Working parents, and there are many nowadays where both parents have full-time jobs – simply do not have the time, or even if they do, don’t have the skills or training or knowledge to tutor and supervise their children, no matter how much they’d like to. They are not equipped with the aptitude to teach a diverse range of subjects from say mathematics to science and literature.
In order for many institutions to continue to survive, they will need to charge full fees for the students. Many parents are already faced with either reduced incomes or even depending on their life savings. It is an extremely dire situation overall.
At times like this, large families suffer the most. In an interview with The Borneo Post recently, a working mother of two school-going children aged 14 and 11, Michelle Sim, 38, had this to say, “I still believe in traditional teaching, face-to-face learning, as I can see it doesn’t really work for both my children, especially when they’re on online exams – and did the government ever think of families with many children, and who couldn’t afford internet devices for each of their children as it is impossible to share as normally the classes are conducted at the same time.
“These students will surely lag behind in their studies and there is no assistance from the school or government to provide the device for them to continue their lessons from home.”
Online learning badly divides the urban and rural areas. It may not even be possible for those living in the rural areas where there is no internet, or very poor and erratic connections, for the students to even go online. In theory in those areas, the teachers would have to personally deliver hardcopies of students’ homework, worksheets, and other assignments to the many longhouses, villages and homes unreachable by the internet.
The pillars of education will always remain the same – curriculum, schools, teachers, technology, governance, and students. However, with AI (artificial intelligence), it would be able to track each student’s learning capacity, pace, aptitude, and progress, and be rated accordingly, so that eventually mixed age groups will become the norm, with students moving about as individuals and not as a class.
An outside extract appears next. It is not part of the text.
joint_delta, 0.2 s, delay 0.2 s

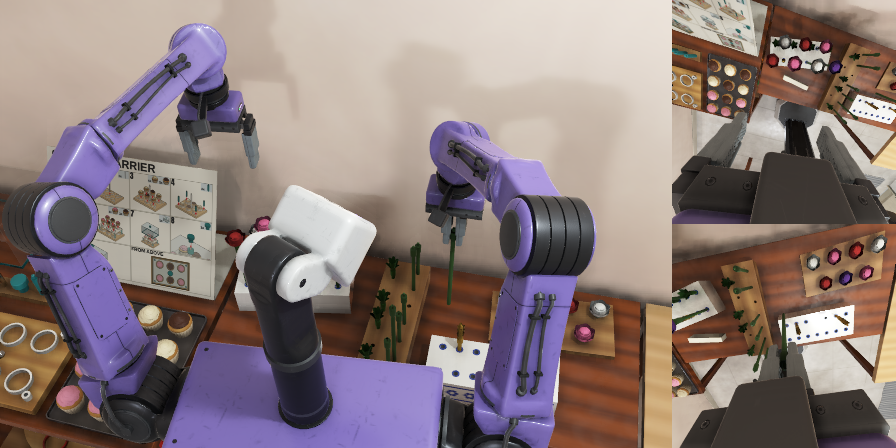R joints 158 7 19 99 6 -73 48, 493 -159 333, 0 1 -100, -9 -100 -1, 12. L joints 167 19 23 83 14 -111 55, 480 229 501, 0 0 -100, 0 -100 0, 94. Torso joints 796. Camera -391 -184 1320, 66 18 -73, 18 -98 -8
Learning will then be driven by the students themselves, and need not be on a full-time basis and schools in their current form would be obsolete. Teaching as we know it would disappear since knowledge and information are already freely available or by subscription – teachers will simply become moral guides, acting as moderators and mentors.
The end result of all this would contribute towards students at the higher levels seeking meaning in their study rather than just studying for a piece of paper. However, that is the educational utopia and it will undoubtedly be met with obstruction and opposition by many of the present vested interests, the fear of the new and unknown, and most of all the fear of the loss of control.
The urgent and immediate solution right now is for the government and the CSR-minded corporate giants of industry to swiftly heed the call from the educators, parents, and students themselves to ensure that every student who needs it has a device to connect to the internet and online learning. The other is to ensure that our internet connectivity reaches 100 per cent in the fastest time possible.
Without these tools, the future of online learning in our society today cannot happen successfully. Surely that’s not too much to ask?